6. Iger also has kind words for key subordinates. ABC alums Stu Bloomberg and Ted Harbert helped him adjust to an unfamiliar world when Iger was tapped as ABC Entertainment president in 1989. “They would have been completely justified in their disdain for the guy who knew nothing about their business but was about to be their boss,” Iger writes of Bloomberg and Harbert. “Instead they were two of the most supportive people I’ve ever worked with.” Iger also has praise for longtime Disney corporate communications chief Zenia Mucha (he confirms that she has on occasion told him to “shut up”), general counsel Alan Braverman and Disney direct-to-consumer and international chief Kevin Mayer (“a master strategist and dealmaker”). But perhaps the highest compliment is paid to Disney Studios chief Alan Horn. Iger calls Horn “the best hire I’ve ever made.”

7. Iger discloses an incident of sexual misconduct from 1974 when he was managing studio facilities for ABC shows in New York. One night, after the broadcast of “The ABC Evening News with Harry Reasoner,” Iger went back into the control room to make sure no updates were needed for later time zones. The lone producer in the room “unzipped his pants, pulled out his penis, and replied ‘I don’t know. You tell me how it looks.’ Forty-five years later, I still get angry when I recall that scene,” Iger writes.

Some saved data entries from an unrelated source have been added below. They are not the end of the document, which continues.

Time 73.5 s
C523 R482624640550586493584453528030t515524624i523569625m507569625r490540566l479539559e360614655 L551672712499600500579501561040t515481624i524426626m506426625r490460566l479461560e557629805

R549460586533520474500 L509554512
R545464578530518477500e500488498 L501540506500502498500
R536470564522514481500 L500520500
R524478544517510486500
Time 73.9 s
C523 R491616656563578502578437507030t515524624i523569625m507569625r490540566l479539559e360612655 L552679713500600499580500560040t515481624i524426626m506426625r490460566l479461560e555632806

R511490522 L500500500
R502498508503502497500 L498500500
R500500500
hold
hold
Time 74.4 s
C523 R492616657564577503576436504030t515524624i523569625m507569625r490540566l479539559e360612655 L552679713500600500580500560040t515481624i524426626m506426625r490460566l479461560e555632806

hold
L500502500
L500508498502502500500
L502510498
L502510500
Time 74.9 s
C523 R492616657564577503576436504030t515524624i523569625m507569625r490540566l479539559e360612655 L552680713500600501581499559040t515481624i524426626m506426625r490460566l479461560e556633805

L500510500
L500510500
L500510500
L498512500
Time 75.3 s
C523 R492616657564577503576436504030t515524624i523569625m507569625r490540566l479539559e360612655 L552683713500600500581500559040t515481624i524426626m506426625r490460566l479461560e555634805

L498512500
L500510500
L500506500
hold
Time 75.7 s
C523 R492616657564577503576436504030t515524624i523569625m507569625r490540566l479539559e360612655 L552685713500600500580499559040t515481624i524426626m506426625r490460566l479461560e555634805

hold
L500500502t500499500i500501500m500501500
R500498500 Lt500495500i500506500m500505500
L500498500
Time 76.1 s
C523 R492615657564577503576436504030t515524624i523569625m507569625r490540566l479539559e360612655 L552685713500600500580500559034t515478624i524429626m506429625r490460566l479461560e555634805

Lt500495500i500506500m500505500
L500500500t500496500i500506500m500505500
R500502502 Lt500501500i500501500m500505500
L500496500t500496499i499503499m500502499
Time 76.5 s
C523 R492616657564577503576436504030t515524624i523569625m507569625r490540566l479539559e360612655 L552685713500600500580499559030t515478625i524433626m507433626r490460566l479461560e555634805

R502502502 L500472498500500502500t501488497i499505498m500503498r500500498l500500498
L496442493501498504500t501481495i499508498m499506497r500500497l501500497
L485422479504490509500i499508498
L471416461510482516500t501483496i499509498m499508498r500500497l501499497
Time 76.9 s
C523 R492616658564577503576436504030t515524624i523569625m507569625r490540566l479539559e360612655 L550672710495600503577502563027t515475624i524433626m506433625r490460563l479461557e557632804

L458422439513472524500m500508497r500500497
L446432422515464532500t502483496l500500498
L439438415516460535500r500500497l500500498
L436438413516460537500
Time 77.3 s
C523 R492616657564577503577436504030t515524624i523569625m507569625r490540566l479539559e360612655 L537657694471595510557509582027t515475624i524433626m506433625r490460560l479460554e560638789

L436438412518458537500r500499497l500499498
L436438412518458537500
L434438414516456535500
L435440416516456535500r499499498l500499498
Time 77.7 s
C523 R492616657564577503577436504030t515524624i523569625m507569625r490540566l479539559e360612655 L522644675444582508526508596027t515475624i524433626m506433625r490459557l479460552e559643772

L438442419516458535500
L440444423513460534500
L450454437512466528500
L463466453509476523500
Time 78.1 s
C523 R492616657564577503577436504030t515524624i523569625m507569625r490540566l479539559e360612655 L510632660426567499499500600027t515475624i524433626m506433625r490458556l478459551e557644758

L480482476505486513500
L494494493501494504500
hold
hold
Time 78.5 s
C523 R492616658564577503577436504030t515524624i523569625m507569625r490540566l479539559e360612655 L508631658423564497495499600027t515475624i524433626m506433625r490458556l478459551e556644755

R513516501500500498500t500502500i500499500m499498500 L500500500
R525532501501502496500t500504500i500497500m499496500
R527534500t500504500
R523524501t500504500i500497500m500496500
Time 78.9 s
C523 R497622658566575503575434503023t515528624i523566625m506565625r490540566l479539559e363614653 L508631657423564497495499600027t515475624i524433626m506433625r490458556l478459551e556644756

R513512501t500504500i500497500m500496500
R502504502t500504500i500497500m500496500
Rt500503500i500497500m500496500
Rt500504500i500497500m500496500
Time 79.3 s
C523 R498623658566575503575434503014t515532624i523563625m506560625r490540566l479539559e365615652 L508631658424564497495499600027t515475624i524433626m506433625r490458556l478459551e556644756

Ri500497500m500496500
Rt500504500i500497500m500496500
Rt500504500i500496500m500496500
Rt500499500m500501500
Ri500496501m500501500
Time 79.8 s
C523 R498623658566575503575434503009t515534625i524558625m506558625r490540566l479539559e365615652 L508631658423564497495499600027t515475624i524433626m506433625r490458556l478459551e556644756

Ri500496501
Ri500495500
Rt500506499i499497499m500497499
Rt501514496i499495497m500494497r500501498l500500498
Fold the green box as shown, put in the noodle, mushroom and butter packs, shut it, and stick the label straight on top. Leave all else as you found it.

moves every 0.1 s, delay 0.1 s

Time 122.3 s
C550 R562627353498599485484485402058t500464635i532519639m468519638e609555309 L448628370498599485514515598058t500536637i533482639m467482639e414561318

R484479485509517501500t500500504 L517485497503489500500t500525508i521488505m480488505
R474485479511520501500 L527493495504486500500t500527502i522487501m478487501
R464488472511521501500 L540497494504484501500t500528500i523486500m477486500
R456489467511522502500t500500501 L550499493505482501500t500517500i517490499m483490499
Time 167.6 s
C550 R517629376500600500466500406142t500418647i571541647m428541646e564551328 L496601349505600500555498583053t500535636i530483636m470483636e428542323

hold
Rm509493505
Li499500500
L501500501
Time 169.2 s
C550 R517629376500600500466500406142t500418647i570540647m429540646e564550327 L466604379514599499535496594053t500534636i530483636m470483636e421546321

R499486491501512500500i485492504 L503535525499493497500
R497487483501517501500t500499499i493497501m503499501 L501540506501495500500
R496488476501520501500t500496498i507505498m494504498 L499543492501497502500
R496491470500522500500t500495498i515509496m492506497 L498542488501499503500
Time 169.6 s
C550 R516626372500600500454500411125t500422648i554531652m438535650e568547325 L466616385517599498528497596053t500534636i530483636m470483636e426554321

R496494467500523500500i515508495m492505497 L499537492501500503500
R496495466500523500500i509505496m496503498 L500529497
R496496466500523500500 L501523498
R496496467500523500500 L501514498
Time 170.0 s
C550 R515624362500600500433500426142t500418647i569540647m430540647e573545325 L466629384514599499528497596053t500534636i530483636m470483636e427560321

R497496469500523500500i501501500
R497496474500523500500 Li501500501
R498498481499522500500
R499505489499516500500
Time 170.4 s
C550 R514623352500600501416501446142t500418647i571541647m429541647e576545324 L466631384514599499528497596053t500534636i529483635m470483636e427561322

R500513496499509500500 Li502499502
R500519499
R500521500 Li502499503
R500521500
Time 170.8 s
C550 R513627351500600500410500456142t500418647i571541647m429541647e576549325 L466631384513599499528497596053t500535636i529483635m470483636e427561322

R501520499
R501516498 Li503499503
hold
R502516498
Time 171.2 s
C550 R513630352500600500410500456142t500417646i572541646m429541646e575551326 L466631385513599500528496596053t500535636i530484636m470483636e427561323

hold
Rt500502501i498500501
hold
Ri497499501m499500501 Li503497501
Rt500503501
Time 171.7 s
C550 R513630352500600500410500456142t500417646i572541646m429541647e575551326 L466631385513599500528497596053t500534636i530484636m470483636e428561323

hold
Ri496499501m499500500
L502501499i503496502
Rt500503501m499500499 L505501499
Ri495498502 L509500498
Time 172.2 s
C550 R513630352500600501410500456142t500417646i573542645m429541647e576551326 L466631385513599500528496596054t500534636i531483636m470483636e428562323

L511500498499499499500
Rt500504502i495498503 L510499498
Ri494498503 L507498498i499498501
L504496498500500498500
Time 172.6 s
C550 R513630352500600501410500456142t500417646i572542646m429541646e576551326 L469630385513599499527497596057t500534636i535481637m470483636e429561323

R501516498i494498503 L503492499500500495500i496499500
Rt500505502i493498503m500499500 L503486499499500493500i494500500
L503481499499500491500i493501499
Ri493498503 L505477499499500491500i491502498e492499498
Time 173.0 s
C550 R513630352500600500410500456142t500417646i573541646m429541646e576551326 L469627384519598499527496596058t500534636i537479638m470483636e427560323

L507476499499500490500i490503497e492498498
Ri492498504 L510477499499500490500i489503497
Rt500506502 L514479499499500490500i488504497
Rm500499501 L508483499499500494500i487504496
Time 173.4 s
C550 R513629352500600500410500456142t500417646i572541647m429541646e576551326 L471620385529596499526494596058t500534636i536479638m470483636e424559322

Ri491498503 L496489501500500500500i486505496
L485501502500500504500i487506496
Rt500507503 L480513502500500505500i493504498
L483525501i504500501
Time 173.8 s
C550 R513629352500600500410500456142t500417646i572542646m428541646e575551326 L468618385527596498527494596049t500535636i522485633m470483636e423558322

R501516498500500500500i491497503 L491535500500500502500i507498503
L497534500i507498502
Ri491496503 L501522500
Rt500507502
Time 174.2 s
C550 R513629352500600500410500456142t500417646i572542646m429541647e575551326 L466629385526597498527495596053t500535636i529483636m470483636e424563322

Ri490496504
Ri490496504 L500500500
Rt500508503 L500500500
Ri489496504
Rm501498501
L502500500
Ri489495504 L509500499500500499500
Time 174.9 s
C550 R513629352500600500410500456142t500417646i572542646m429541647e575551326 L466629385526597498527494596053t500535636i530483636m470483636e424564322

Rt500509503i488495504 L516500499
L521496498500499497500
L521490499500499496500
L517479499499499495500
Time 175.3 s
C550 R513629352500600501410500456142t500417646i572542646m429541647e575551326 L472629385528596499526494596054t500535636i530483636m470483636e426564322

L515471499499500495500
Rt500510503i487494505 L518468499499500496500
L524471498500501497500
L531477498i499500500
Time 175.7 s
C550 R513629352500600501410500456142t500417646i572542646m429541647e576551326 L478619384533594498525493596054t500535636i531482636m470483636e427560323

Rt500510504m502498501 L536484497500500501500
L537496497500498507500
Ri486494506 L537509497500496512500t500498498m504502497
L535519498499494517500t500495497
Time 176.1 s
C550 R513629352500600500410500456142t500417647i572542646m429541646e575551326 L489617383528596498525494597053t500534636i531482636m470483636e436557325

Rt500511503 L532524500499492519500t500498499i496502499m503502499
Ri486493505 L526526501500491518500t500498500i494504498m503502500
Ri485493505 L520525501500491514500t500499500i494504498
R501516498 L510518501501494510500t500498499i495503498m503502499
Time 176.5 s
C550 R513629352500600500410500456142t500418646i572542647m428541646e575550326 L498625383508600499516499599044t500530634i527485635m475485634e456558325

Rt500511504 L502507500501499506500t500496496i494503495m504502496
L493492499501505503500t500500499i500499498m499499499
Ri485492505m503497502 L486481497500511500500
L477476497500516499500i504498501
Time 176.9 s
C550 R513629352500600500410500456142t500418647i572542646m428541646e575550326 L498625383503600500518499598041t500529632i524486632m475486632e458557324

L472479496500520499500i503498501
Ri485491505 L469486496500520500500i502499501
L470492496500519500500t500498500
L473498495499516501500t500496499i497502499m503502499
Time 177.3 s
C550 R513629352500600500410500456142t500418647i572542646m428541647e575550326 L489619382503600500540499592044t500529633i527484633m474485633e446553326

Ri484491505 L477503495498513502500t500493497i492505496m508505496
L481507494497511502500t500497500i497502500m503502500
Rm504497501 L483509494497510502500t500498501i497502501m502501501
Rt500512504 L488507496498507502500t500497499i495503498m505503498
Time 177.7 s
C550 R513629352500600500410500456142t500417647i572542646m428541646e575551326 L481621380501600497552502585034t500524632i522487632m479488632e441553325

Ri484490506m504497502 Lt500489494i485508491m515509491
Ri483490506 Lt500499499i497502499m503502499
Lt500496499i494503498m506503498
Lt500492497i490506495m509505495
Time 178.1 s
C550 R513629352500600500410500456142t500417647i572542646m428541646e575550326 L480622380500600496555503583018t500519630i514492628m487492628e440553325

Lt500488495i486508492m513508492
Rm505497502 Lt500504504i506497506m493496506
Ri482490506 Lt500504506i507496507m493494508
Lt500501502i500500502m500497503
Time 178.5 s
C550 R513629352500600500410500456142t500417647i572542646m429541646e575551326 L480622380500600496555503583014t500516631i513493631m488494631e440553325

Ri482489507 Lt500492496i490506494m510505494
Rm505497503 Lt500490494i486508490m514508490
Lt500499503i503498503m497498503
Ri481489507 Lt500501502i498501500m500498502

8. A more pleasant memory for Iger is the time he worked on ABC’s live 1974 telecast of Frank Sinatra’s “The Main Event” concert from Madison Square Garden. Not only was he sent out on a mission to buy a bottle of Listerine for Ol’ Blue Eyes, which earned him a $100 tip, but he was also among the crew members who was given a gold cigarette lighter inscribed “Love, Sinatra.” “The lighter sits in a drawer in my desk to this day,” Iger writes.

9. Iger offers a personal example of how hard it can be to achieve work-life balance. As he was having dinner with the Jesuit priest who would officiate at his 1995 wedding to Bay, Iger was also negotiating the final points of his new contract as Disney was sealing its acquisition of Capital Cities/ABC Inc. He had to interrupt the dinner every few minutes to take a call regarding to the deal. Finally, Iger asked the priest for “priest-client confidentiality” and disclosed the reason he had to keep taking calls, meaning that Father Ghirlando was one of only a handful of people in the world to know that Disney was buying ABC before it was announced on July 31, 1995.

10. Iger devotes most of the final three chapters to the evolution of his thinking about on-demand streaming, and, of course, the blockbuster $71.3 billion acquisition of 21st Century Fox. He addresses the challenges posed by such a radical realignment of businesses that were engineered to produce content for third-party distributors. Even the nature of incentive programs for executives had to be redesigned because the company is now using different metrics for success. Iger discloses that executive stock grants for some Disney employees would be determined by how much they contribute to the implementation of the strategy driving the launch of Disney Plus on Nov. 12 and other direct-to-consumer initiatives. Now, Disney is making stock grants “that would vest or mature based on my own assessment of whether executives were stepping up to make this new initiative successful,” Iger writes.